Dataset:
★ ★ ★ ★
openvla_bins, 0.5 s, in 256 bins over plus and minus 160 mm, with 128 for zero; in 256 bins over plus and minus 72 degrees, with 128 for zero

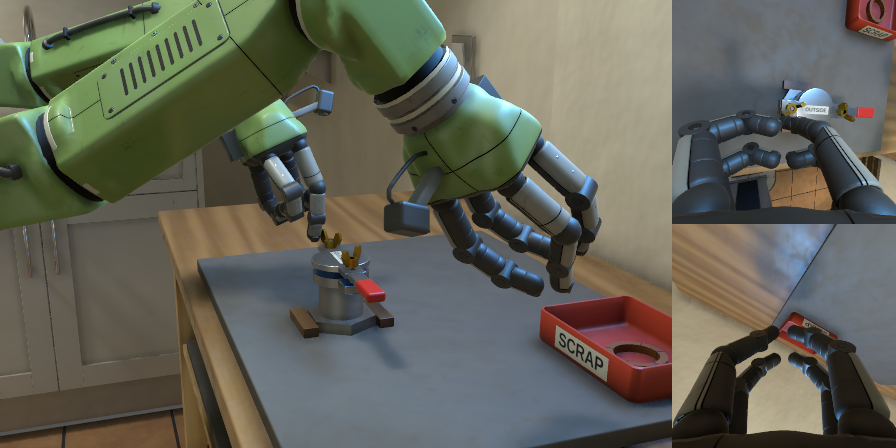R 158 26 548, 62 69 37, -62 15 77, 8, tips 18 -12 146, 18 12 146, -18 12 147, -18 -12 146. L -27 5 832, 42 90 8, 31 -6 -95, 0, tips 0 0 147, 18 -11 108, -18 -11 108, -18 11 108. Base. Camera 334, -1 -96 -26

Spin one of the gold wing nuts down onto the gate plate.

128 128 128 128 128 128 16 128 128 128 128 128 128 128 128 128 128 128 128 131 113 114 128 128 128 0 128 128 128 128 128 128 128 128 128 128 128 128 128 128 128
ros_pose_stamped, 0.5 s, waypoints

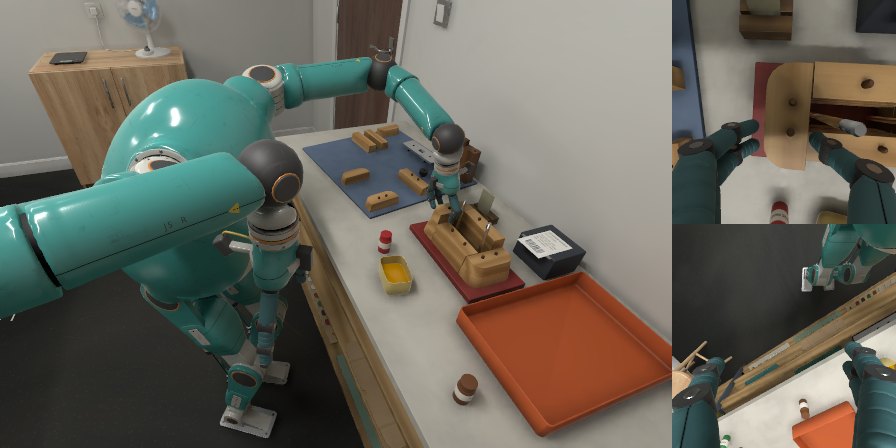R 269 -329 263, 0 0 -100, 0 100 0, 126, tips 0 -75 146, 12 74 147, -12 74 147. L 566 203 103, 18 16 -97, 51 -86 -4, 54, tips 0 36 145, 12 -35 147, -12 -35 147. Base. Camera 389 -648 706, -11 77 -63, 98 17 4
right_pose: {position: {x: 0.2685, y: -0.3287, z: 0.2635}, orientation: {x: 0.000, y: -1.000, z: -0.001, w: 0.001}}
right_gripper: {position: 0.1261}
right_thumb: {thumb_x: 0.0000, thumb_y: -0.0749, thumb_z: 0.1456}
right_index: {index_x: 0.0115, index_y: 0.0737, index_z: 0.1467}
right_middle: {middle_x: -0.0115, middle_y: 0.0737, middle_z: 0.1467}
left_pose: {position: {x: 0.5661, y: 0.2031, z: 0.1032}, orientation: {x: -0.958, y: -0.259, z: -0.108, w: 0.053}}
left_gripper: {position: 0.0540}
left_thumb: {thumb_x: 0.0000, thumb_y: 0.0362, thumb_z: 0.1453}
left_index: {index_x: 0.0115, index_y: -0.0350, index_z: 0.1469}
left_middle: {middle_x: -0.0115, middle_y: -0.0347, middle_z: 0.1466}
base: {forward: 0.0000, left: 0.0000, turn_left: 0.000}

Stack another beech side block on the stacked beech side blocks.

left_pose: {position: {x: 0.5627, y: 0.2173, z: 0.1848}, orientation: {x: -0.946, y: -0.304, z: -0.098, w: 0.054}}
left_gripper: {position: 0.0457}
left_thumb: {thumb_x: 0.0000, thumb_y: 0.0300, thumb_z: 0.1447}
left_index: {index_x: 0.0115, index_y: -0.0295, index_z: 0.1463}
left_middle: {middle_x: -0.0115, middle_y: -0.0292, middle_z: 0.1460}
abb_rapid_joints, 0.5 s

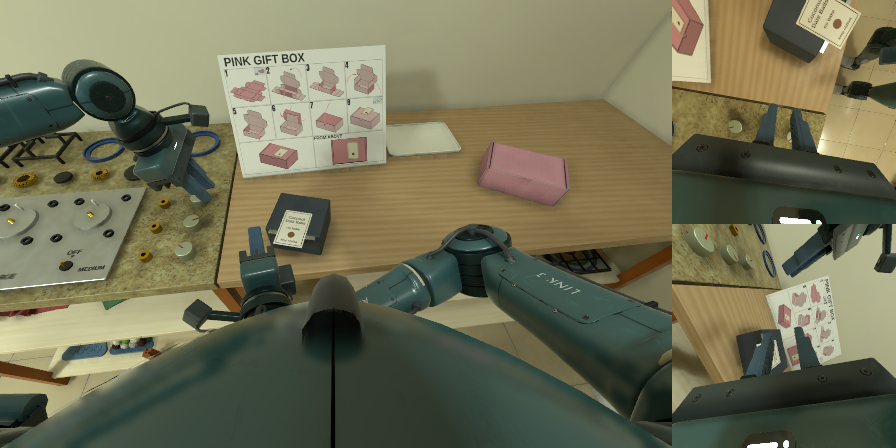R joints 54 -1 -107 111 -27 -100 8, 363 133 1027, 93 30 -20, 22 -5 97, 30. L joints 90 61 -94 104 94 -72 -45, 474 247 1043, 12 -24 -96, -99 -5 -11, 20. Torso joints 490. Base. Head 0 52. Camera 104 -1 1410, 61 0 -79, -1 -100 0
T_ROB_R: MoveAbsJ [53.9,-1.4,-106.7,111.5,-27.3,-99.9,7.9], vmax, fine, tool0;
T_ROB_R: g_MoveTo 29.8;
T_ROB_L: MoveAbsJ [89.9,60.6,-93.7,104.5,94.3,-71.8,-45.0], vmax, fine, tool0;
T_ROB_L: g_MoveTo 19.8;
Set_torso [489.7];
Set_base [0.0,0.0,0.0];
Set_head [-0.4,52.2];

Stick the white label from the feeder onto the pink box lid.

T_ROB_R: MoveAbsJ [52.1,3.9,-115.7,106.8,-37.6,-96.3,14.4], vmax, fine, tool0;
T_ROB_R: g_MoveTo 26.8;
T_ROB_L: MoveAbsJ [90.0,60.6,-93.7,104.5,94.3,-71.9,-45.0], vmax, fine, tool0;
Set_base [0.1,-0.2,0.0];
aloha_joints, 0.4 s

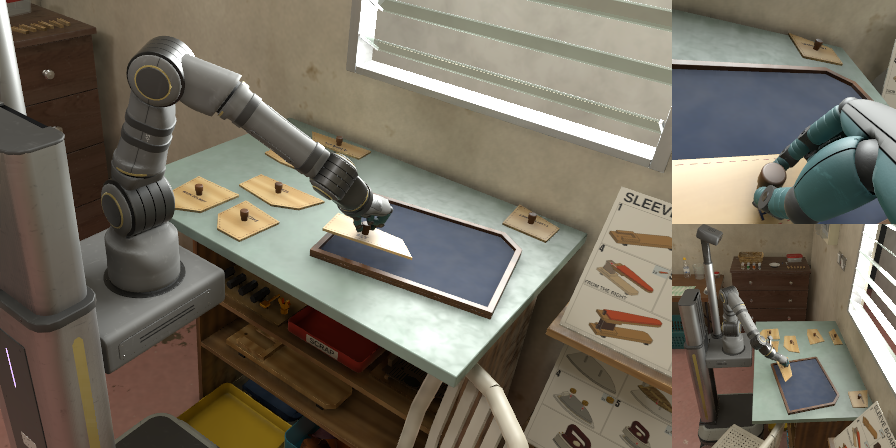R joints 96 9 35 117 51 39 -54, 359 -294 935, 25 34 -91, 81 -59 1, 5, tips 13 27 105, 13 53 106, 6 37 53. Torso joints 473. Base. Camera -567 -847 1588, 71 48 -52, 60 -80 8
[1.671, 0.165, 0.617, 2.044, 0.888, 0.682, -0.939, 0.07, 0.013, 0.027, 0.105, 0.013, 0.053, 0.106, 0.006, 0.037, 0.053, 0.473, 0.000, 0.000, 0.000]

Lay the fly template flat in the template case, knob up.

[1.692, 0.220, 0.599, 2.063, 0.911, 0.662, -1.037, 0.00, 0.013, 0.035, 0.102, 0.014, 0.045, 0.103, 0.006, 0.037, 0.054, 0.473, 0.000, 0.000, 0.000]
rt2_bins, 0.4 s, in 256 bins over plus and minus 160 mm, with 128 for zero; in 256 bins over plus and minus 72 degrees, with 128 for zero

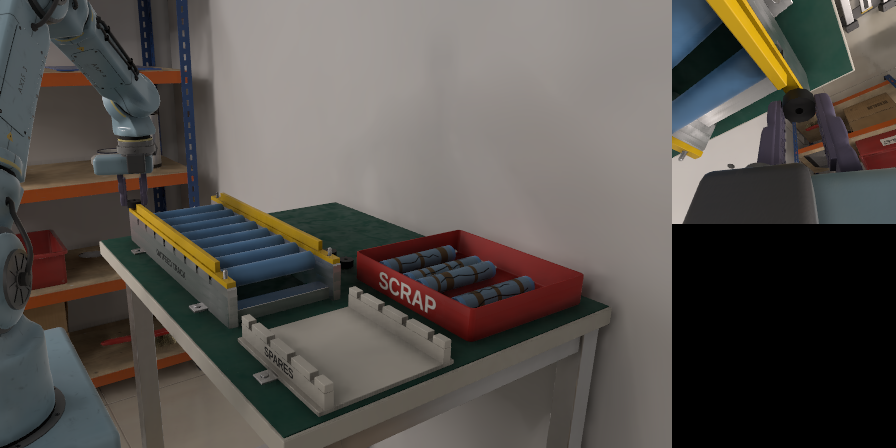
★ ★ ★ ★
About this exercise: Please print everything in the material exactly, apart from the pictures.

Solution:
openvla_bins, 0.5 s, in 256 bins over plus and minus 160 mm, with 128 for zero; in 256 bins over plus and minus 72 degrees, with 128 for zero

R 158 26 548, 62 69 37, -62 15 77, 8, tips 18 -12 146, 18 12 146, -18 12 147, -18 -12 146. L -27 5 832, 42 90 8, 31 -6 -95, 0, tips 0 0 147, 18 -11 108, -18 -11 108, -18 11 108. Base. Camera 334, -1 -96 -26

Spin one of the gold wing nuts down onto the gate plate.

128 128 128 128 128 128 16 128 128 128 128 128 128 128 128 128 128 128 128 131 113 114 128 128 128 0 128 128 128 128 128 128 128 128 128 128 128 128 128 128 128
ros_pose_stamped, 0.5 s, waypoints

R 269 -329 263, 0 0 -100, 0 100 0, 126, tips 0 -75 146, 12 74 147, -12 74 147. L 566 203 103, 18 16 -97, 51 -86 -4, 54, tips 0 36 145, 12 -35 147, -12 -35 147. Base. Camera 389 -648 706, -11 77 -63, 98 17 4
right_pose: {position: {x: 0.2685, y: -0.3287, z: 0.2635}, orientation: {x: 0.000, y: -1.000, z: -0.001, w: 0.001}}
right_gripper: {position: 0.1261}
right_thumb: {thumb_x: 0.0000, thumb_y: -0.0749, thumb_z: 0.1456}
right_index: {index_x: 0.0115, index_y: 0.0737, index_z: 0.1467}
right_middle: {middle_x: -0.0115, middle_y: 0.0737, middle_z: 0.1467}
left_pose: {position: {x: 0.5661, y: 0.2031, z: 0.1032}, orientation: {x: -0.958, y: -0.259, z: -0.108, w: 0.053}}
left_gripper: {position: 0.0540}
left_thumb: {thumb_x: 0.0000, thumb_y: 0.0362, thumb_z: 0.1453}
left_index: {index_x: 0.0115, index_y: -0.0350, index_z: 0.1469}
left_middle: {middle_x: -0.0115, middle_y: -0.0347, middle_z: 0.1466}
base: {forward: 0.0000, left: 0.0000, turn_left: 0.000}

Stack another beech side block on the stacked beech side blocks.

left_pose: {position: {x: 0.5627, y: 0.2173, z: 0.1848}, orientation: {x: -0.946, y: -0.304, z: -0.098, w: 0.054}}
left_gripper: {position: 0.0457}
left_thumb: {thumb_x: 0.0000, thumb_y: 0.0300, thumb_z: 0.1447}
left_index: {index_x: 0.0115, index_y: -0.0295, index_z: 0.1463}
left_middle: {middle_x: -0.0115, middle_y: -0.0292, middle_z: 0.1460}
abb_rapid_joints, 0.5 s

R joints 54 -1 -107 111 -27 -100 8, 363 133 1027, 93 30 -20, 22 -5 97, 30. L joints 90 61 -94 104 94 -72 -45, 474 247 1043, 12 -24 -96, -99 -5 -11, 20. Torso joints 490. Base. Head 0 52. Camera 104 -1 1410, 61 0 -79, -1 -100 0
T_ROB_R: MoveAbsJ [53.9,-1.4,-106.7,111.5,-27.3,-99.9,7.9], vmax, fine, tool0;
T_ROB_R: g_MoveTo 29.8;
T_ROB_L: MoveAbsJ [89.9,60.6,-93.7,104.5,94.3,-71.8,-45.0], vmax, fine, tool0;
T_ROB_L: g_MoveTo 19.8;
Set_torso [489.7];
Set_base [0.0,0.0,0.0];
Set_head [-0.4,52.2];

Stick the white label from the feeder onto the pink box lid.

T_ROB_R: MoveAbsJ [52.1,3.9,-115.7,106.8,-37.6,-96.3,14.4], vmax, fine, tool0;
T_ROB_R: g_MoveTo 26.8;
T_ROB_L: MoveAbsJ [90.0,60.6,-93.7,104.5,94.3,-71.9,-45.0], vmax, fine, tool0;
Set_base [0.1,-0.2,0.0];
aloha_joints, 0.4 s

R joints 96 9 35 117 51 39 -54, 359 -294 935, 25 34 -91, 81 -59 1, 5, tips 13 27 105, 13 53 106, 6 37 53. Torso joints 473. Base. Camera -567 -847 1588, 71 48 -52, 60 -80 8
[1.671, 0.165, 0.617, 2.044, 0.888, 0.682, -0.939, 0.07, 0.013, 0.027, 0.105, 0.013, 0.053, 0.106, 0.006, 0.037, 0.053, 0.473, 0.000, 0.000, 0.000]

Lay the fly template flat in the template case, knob up.

[1.692, 0.220, 0.599, 2.063, 0.911, 0.662, -1.037, 0.00, 0.013, 0.035, 0.102, 0.014, 0.045, 0.103, 0.006, 0.037, 0.054, 0.473, 0.000, 0.000, 0.000]
rt2_bins, 0.4 s, in 256 bins over plus and minus 160 mm, with 128 for zero; in 256 bins over plus and minus 72 degrees, with 128 for zero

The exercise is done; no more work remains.